Actually, on second thought, there is something in Malta’s mailing that's untruthful and misleading.

It’s the part that calls Carmen Gumina a “nice guy.”
 

Thursday, October 18, 2007

The Highest-Paid Local Officials

Opponents of the Maggie Brooks FAIR plan paid a lot of attention recently to an online poll on the Brooks plan conducted by the Rochester Business Journal.   First, in rallying their troops to skew it (which you can do with online polls) and then touting the skewed result.

Understandably, they've drawn no attention at all to the hard data -- not an unscientific poll -- the RBJ published last Friday.   It's the RBJ's annual list of the Fifty Highest-Paid Public Officials in Monroe County.

Who do you think we'd find on a list like that?

How about an obvious one:  Mayor Bob Duffy.   But he didn't make the list.

Let's try the Mayor's counterpart in county government, County Executive Maggie Brooks.   But no.   Brooks doesn't make the cut, either.

Neither does Sheriff Patrick O'Flynn.   Or John Auberger, Supervisor of Greece, our most populous town.   Or Sandra Frankel, Supervisor of Brighton, the most populous east-side town.

If the likes of the Mayor, the County Executive, the Sheriff and leading Supervisors don't make the list of most highly-paid officials, who does?

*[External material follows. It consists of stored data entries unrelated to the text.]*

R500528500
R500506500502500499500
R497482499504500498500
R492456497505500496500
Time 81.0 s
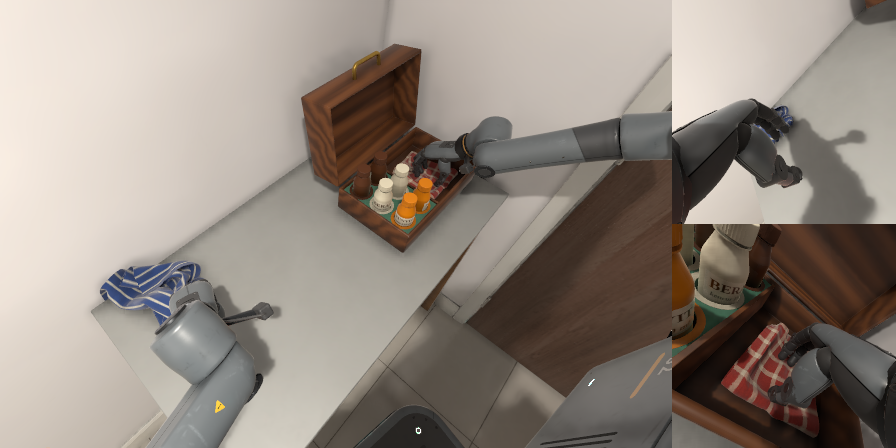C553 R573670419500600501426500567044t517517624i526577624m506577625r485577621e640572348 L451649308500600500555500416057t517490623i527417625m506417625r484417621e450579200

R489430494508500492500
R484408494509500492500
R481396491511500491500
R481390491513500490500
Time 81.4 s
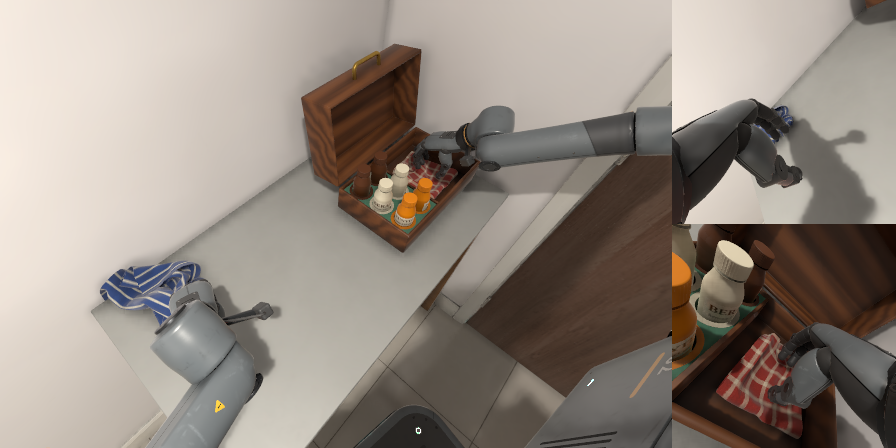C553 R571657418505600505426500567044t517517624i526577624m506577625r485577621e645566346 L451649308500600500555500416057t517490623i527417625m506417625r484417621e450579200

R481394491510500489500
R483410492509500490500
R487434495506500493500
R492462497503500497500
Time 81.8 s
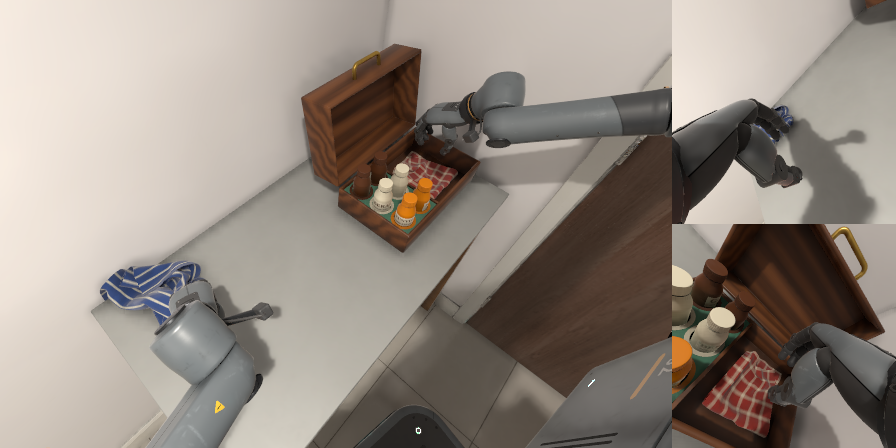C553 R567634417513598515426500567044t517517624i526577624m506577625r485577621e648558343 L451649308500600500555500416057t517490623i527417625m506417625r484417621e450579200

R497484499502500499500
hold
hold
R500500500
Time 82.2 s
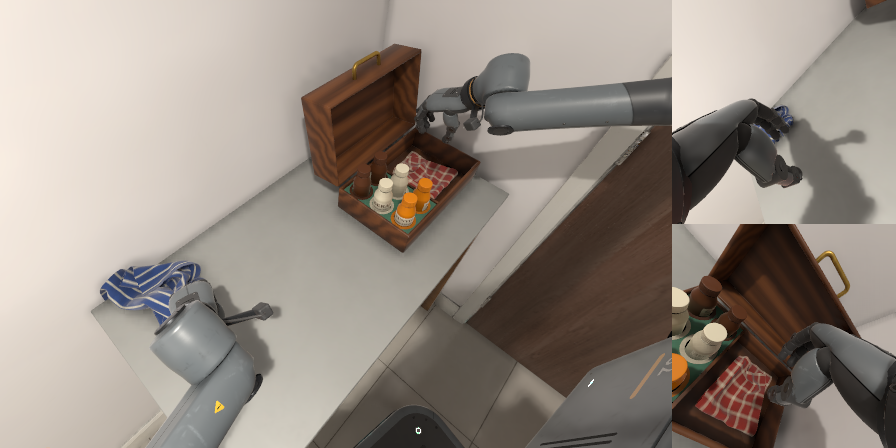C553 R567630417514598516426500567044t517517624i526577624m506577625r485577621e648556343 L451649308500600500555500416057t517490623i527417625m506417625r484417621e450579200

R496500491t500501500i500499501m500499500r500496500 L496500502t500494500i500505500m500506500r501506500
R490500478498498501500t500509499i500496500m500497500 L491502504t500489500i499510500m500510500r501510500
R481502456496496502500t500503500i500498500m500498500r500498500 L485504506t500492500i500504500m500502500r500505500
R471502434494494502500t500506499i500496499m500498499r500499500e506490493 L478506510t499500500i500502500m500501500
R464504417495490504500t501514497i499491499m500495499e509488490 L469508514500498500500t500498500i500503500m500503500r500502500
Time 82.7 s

An elementary school principal in the City, that's who.  (Number 37 on the list).  So does another one (Number 43).

A middle school principal in Brighton (41).   A high-school principal in Fairport (46).   A Director of Guidance in the City school district (44).   These, of course, are the also-rans in the nether regions of the list of the highest-paid.

The top 12 most highly-paid public officials are all school Superintendents, with base compensation ranging from $220,000 for Number 1 to $172,000 for Number 12.

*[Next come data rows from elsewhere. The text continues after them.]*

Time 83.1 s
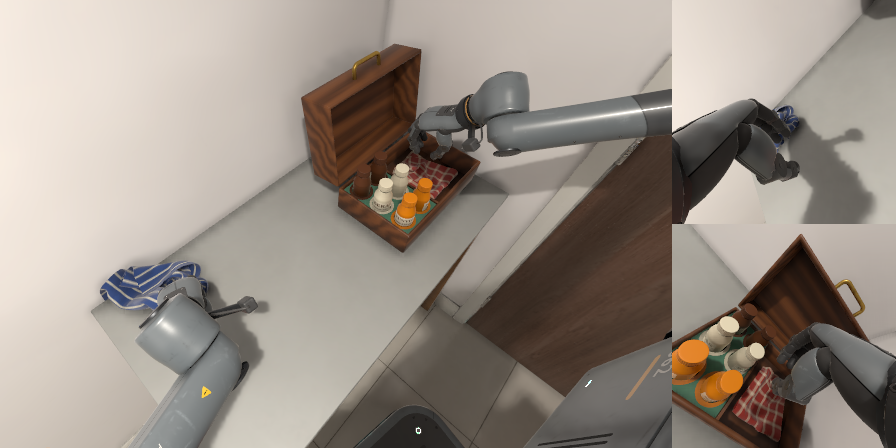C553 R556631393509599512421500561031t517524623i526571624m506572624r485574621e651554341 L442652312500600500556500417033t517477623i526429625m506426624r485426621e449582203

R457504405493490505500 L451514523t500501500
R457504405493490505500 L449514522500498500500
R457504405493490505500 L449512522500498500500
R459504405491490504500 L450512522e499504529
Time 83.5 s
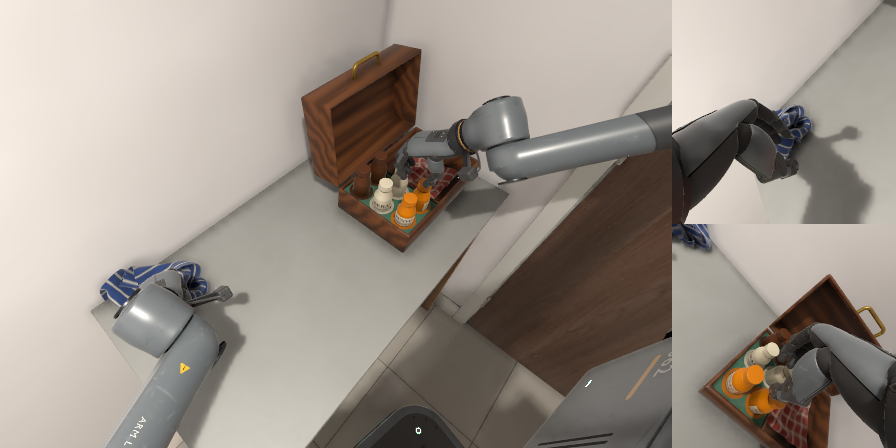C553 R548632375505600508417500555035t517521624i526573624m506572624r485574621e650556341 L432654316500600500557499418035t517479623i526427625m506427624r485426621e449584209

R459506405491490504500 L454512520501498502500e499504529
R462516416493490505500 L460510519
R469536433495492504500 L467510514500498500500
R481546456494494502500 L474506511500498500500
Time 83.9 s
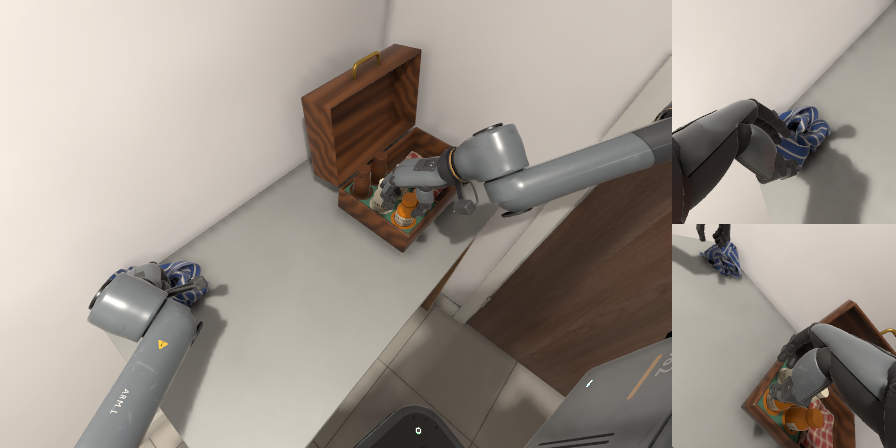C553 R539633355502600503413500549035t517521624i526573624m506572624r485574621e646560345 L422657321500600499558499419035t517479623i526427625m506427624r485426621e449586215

The Assistant Superintendent in Brighton pops in at Number 13, then it's a clean run of more Superintendents from 14 through 20.

"Forty seven of the 50 highest-paid people in local governments – county, town, city and village – and school districts in Monroe County work as school administrators, this week’s list of the highest-paid public officials shows."

"School administrators took the top 24 spots in this year’s list."


-- Rochester Business Journal, October 12, 2007, p.1

Thirteen out of the top 50 are administrators in the City schools, upholding the grand tradition of the worst-performing school districts having not just the highest-paid people, but the greatest number of them.

We have no reason to think that any of the school officials on this list aren’t earning every penny.   Of those few whose records or reputations we’re familiar with, not only are they worth it, but they’re making a considerable personal sacrifice to serve the calling of education, considering what they could make in the private sector given their ability and credentials.

But this list helps to illustrate why, we think, Maggie Brooks has the political wind at her back for her FAIR plan, which reduces suburban school district revenues by 1 – 2 %.   It explains why it resonates with the public when Brooks says, as quoted in the same RBJ article:
“…these well-paid and non-elected officials are choosing to sue Monroe County rather than finding a 2 percent savings in their total budgets.”